Winfield Strock writes science fiction and steampunk, if nothing else I got to learn what this mystical genre was. For those of you who don't know, it's the sci-fi sub-genre set in the time when steam power was still widely used, but the writer usually provides alternative technology.
M.P.-What guides your writing?
W.S.-A thought, a concept, an idea for a character; each of these has driven me to write. My best first effort began while working at a hotel in the middle of the night. I realized how many people make the world work the way it does and all of them not really seen as people while they work. So I wrote about a cab driver who wondered each night whether he would perpetrate evil or good based on his fares. My first book came from a series of imaginings that started with the thought that maybe history’s greatest adventures might not have ever been written. If so, why?

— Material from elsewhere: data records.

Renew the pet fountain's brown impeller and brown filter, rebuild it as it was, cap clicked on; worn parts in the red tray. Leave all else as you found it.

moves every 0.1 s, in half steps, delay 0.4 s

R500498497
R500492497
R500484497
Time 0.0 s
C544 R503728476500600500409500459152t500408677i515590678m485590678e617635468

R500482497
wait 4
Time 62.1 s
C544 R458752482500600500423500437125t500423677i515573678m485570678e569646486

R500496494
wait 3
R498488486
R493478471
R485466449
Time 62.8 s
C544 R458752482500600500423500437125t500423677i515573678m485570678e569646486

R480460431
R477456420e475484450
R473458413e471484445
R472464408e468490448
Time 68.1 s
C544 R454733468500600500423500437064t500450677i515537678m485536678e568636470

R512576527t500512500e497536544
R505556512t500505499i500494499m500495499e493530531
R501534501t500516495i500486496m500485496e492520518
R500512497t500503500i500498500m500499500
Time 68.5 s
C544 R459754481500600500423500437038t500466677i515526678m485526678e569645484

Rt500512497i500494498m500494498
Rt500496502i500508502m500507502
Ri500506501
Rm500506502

What if the first radio transmission triggered an invitation to another world, not so far away? Why is Mars red? Why is it so dead and yet shows tiny signs of life not so long ago?
M.P.-Since you intertwine the past and science fiction how much research do you put into your books?

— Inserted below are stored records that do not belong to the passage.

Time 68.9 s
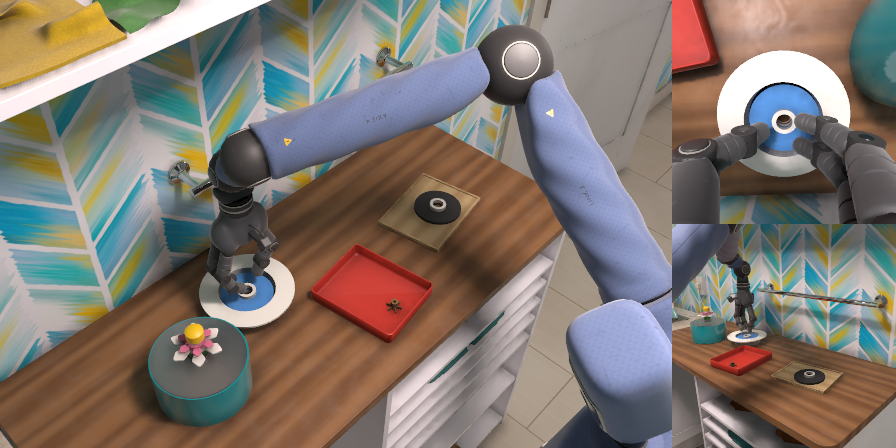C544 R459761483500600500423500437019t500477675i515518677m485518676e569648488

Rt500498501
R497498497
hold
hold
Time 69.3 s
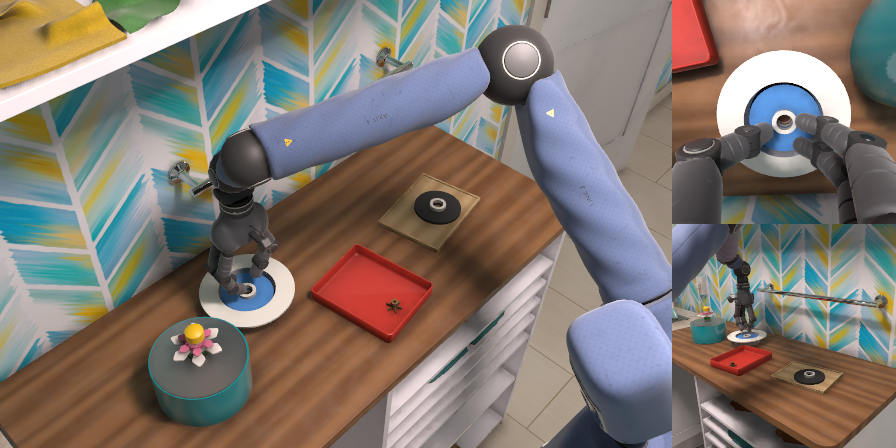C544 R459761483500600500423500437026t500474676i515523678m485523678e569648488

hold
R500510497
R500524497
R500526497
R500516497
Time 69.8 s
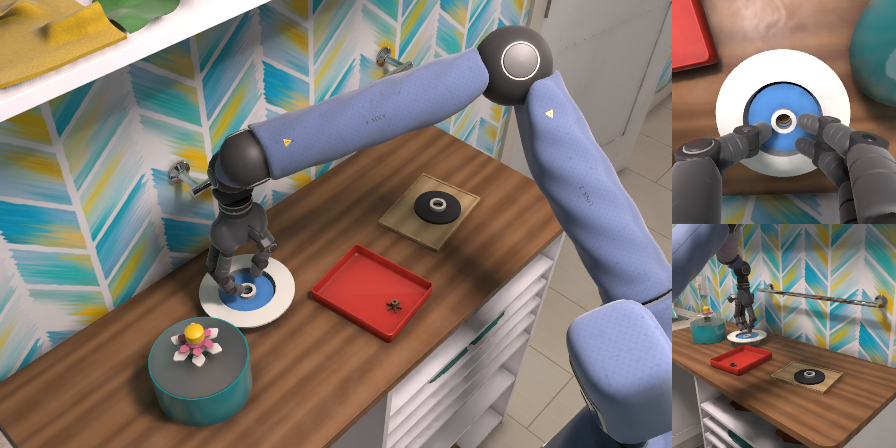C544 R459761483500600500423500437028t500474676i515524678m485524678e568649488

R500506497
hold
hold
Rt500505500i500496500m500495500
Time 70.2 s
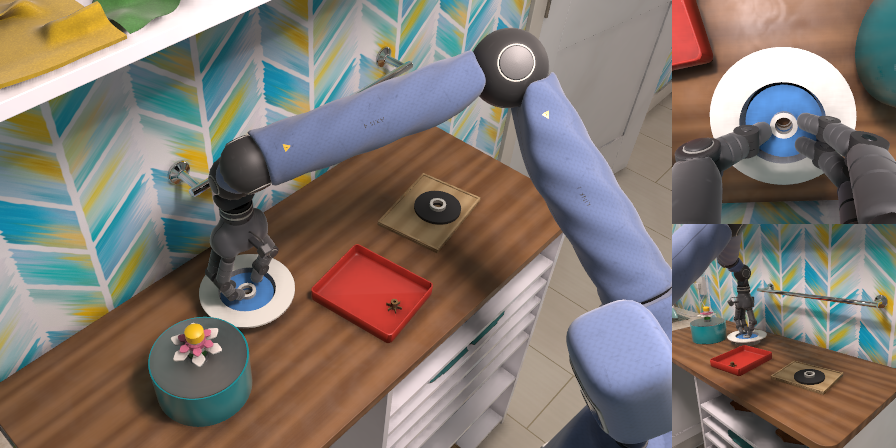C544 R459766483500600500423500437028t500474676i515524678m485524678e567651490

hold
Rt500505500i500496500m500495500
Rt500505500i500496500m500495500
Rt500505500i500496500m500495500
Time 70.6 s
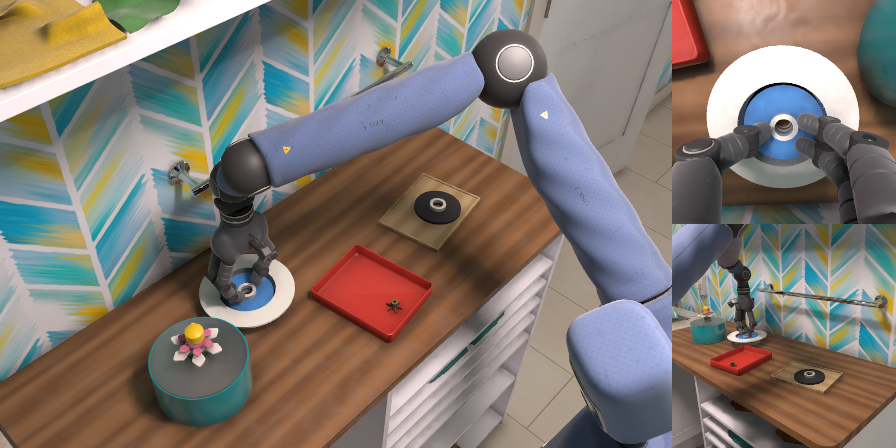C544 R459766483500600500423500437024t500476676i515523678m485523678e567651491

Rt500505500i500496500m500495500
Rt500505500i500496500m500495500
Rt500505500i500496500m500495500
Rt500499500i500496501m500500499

W.S.-I research in spurts. One of my characters is pulled straight from history, Nicolai Kibalchich. Of course I’ve imagined life for him within my book, but it begins with his place in history assassinating Russia’s Czar. I concentrate more on the story and the characters’ development than any great technical detail or accuracy. I want enough detail to put the reader in the scene, nothing more.
M.P.-Your first book was a trilogy wrapped in one book, do you see yourself writing a series in the future?
W.S-Short answer, definitely. I’ve recently released a prequel short story Voices Amongst the Aether and I’m writing a sequel, tentatively titled Aether Legions. From here I see a third book forming in the clouds on the horizon. I really like the idea of characters developing over the course of time, although I can’t imagine ever writing my lead characters into their old age.
M.P.-Since steampunk is a reflection of the works of Verne and Wells which writer would you say influenced you when you were young?
W.S.-First was Frank Herbert of Dune fame, then Stephen King, H.P. Lovecraft, Michael Morcock, and Edgar Allen Poe; though several people have likened my style to Edgar Rice Burroughs.
M.P.-Can you tell us a little about your current book?
W.S.-Voices Amongst the Aether begins the Aether series. Goaded into adventure by an old friend, writer Julian Turleau invites a young inventor and his wife into his home. Their goal? Invent the first wireless communications and make their mark on world history. When fear and jealousy collide with excited pride, all hell breaks loose amidst their breakthrough. Amidst the turmoil they nearly miss an unexpected surprise.
What’s next for you?
I’m writing a sequel for ‘Adventures’ and two other works, one is a short story that keeps growing and the other is a contemporary science fiction novel about alternate means of interstellar travel and a strange sort of contest between alien enemies to court Earth in their millennial war.